|Centers for Disease Control and Prevention|
Researchers from Johns Hopkins Medicine found "a positive and direct relationship" between exercise and vitamin D levels, "which may provide evidence that exercise may boost vitamin D stores" and "that the two factors working together seemed to somehow do more than either factor alone to protect the cardiovascular system."
This research provides yet one more reason why Kentucky adults, one-third of whom say they aren't physically active, need to get up and start moving -- especially in a state that leads the nation in heart disease.
The study, published in The Journal of Clinical Endocrinology & Metabolism, analyzed survey responses and health records of more than 10,000 adults over nearly 20 years. The researchers point out that the study wasn't designed to show cause and effect, but to simply look at the relationship between these two health factors and their role in heart health.
The analysis looked at self-reported exercise levels and compared them to the American Heart Association's recommendations of more than 150 minutes per week of moderate intensity exercise or 75 minutes per week of vigorous intensity. Using these criteria, researchers placed participants into three categories: adequate (those who met the AHA recommendations), intermediate (those who exercised, but less than the AHA recommendations) or poor (those who didn't exercise at all).
The study found that about 60 percent of the participants had inadequate exercise and were in the poor or intermediate categories and 30 percent had inadequate vitamin D levels.
“In our study, both failure to meet the recommended physical activity levels and having vitamin D deficiency were very common,” Dr. Erin Michos, one of the researchers in the study, said in the news release. “The bottom line is we need to encourage people to move more in the name of heart health.” She also encouraged daily exposure to sunlight and eating a well-balanced diet that includes oily fish such as salmon, along with fortified foods like cereal and milk to improve vitamin D levels.
The study found that the more the participants exercised, the higher their vitamin D levels were, except among African Americans. Michos said she didn't know why, but noted that people with darker skin produce vitamin D less efficiently after sun exposure, possibly because they have more skin pigment. African Americans also tend to have lower vitamin D levels overall, but don't seem to have the same risks, such as bone fractures, as whites with similarly low levels.

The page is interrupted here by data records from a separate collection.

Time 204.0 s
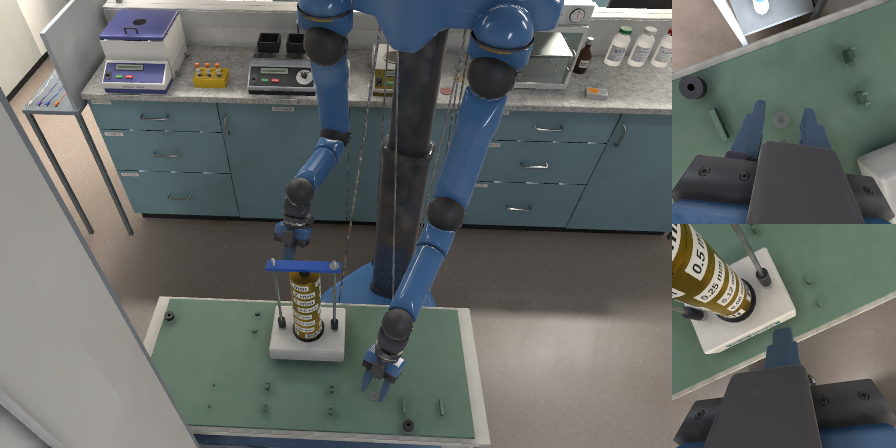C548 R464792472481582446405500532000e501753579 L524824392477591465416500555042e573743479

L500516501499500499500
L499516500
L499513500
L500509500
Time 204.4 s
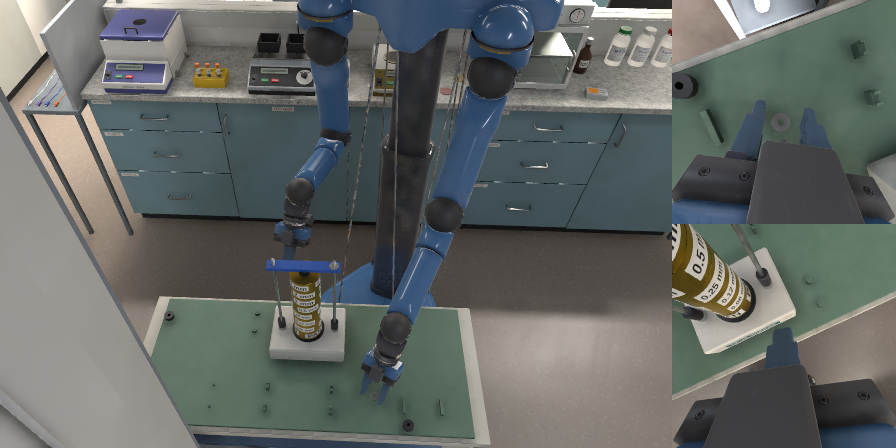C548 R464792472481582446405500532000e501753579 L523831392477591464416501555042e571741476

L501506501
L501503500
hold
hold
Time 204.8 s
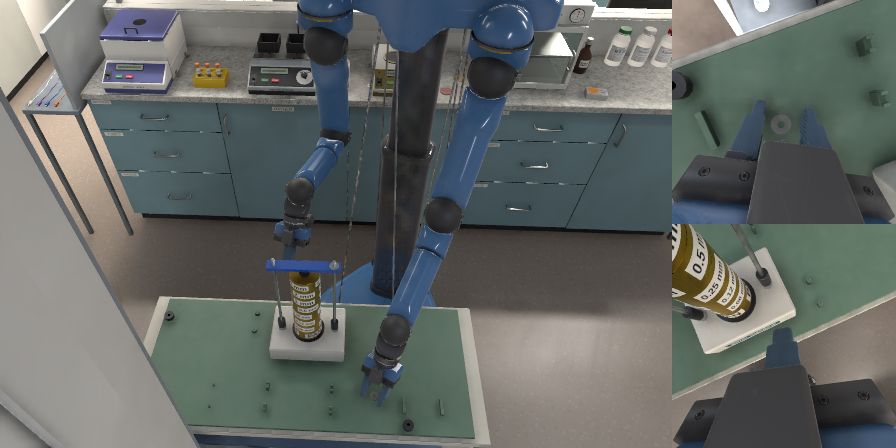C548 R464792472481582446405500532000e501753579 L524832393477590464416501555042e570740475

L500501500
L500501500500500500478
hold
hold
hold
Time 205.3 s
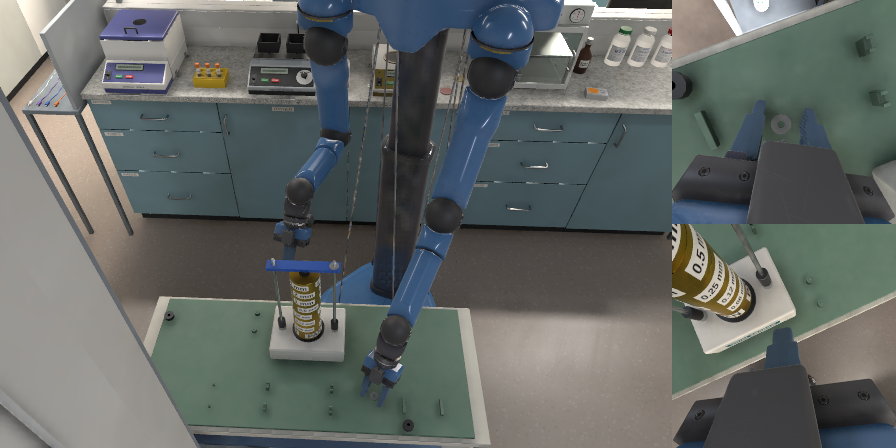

The study also found that the most active participants with the highest vitamin D levels had the lowest risk for future cardiovascular disease. After adjusting for other risk factors, the researchers found that those who were most active with the highest vitamin D levels were about 23 percent less likely of having "an adverse cardiovascular event" than those with poor physical activity and deficient vitamin D levels.
"The combined benefit of having adequate vitamin D and exercise levels was better than either health factor alone," said the release.
Michos cautioned that people who get the recommended daily amount of Vitamin D, 600 to 800 International units, don’t need to take additional vitamin supplements. She said the benefits of vitamin D supplements haven't yet been proven to benefit heart health, though researchers continue to study this.
“People [who are] at risk of bone diseases, have seasonal depression, or are obese should have their physicians measure vitamin D levels to ensure they’re adequate, but for many, the best way to ensure adequate blood levels of the vitamin is from sun exposure, healthy diet, being active and maintaining a normal body weight," she said.